The Naurangpur-Tauru road isn’t a new road. Indeed, there used to be a Mughal-era road that passed through the same area. I have read about a famous sarai in the vicinity. Thus, the issue was about repairing the road, not building a new road. When repairs were undertaken by PWD, a 50-metre stretch was left out, or not repaired properly. I don’t know why. A few years ago, near the famous Neemrana fort, I saw a stretch of beautifully metalled rural road, built under PMGSY, followed by a dirt track. When I asked why, I was told the money had run out. A much more likely reason is the fact that this 50-metre stretch is near a petrol pump, presumably frequented by trucks with heavy loads. When construction and repairs are undertaken, through contracts given to the lowest bidder, material used tends to be inferior, not amenable to bearing heavy loads. (With no aspersions in the present case, the system of inspection and approval by PWD engineers is also riddled with corruption.)

Apart from criminal acts by a former public servant and some villagers, there is also the silo of rural versus urban.
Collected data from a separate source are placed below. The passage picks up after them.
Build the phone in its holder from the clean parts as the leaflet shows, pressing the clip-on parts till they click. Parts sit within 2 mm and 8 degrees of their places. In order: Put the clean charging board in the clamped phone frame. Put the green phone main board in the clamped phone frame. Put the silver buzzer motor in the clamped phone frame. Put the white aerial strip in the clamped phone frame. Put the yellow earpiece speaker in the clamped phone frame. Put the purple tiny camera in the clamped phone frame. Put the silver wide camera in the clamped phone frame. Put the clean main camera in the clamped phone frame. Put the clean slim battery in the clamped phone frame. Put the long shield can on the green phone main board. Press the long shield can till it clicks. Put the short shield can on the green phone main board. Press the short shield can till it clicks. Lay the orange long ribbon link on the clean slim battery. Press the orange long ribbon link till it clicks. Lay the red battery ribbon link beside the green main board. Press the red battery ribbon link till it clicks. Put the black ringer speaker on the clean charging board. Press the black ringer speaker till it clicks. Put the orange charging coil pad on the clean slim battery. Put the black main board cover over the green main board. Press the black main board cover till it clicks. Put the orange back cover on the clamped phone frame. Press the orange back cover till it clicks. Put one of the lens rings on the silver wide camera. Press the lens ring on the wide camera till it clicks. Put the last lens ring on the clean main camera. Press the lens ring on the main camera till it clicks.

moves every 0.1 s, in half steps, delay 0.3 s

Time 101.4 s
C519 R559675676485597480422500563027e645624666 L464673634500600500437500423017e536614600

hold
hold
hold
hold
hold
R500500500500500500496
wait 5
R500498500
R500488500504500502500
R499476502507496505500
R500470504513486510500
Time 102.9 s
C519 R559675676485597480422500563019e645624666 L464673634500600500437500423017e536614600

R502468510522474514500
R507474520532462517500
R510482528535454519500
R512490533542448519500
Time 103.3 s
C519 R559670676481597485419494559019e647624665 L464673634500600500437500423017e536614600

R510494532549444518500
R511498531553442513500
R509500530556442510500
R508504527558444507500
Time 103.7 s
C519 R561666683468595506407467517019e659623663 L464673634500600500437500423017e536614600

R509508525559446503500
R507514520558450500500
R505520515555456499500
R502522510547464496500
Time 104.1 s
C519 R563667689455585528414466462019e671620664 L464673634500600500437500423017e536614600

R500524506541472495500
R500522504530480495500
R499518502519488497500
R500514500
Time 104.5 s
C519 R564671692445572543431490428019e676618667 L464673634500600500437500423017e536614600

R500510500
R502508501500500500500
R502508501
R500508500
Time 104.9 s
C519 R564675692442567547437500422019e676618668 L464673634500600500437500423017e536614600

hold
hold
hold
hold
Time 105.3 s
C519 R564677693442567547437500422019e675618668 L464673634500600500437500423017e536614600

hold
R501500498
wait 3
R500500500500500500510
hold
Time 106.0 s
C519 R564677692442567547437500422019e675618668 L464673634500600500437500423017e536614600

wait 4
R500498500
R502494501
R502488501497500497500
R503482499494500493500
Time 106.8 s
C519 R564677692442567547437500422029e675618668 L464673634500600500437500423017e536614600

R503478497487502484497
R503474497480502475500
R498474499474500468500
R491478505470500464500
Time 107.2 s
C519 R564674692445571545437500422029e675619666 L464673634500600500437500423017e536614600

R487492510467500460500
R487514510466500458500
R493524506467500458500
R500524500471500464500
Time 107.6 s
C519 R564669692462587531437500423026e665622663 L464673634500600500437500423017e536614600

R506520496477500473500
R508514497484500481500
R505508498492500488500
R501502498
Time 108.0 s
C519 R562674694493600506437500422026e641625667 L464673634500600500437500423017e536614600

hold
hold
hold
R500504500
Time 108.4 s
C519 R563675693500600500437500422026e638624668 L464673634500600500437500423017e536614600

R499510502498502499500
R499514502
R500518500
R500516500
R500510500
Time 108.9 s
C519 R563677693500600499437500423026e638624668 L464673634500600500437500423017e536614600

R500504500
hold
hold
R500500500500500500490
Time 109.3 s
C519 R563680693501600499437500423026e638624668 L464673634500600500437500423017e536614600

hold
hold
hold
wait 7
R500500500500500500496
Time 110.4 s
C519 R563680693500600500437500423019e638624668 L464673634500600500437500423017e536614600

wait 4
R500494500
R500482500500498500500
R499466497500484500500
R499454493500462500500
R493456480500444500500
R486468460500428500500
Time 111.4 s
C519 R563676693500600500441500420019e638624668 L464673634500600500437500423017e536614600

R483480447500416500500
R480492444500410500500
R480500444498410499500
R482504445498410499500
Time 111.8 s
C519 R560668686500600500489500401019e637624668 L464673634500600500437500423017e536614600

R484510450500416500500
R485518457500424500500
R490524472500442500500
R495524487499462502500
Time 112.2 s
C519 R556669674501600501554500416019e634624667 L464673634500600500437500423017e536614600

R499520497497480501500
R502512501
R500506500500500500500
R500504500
Across the Naurangpur-Tauru road is the urban expansion and agglomeration of Gurugram, with high-rise buildings (now vacant and incomplete because of other reasons), and on the other side is rural land, with acquisition and conversion of agricultural land issues. This silo is also one that needs to be broken down. Agriculture, as conventionally practiced, is no longer viable, and the label of agricultural land is largely fiction, at least in areas like these. This, too, should be part of a district mapping cum planning exercise. In its absence, arbitrariness becomes the norm, and a private contractor, engaged to build a road elsewhere, is abducted.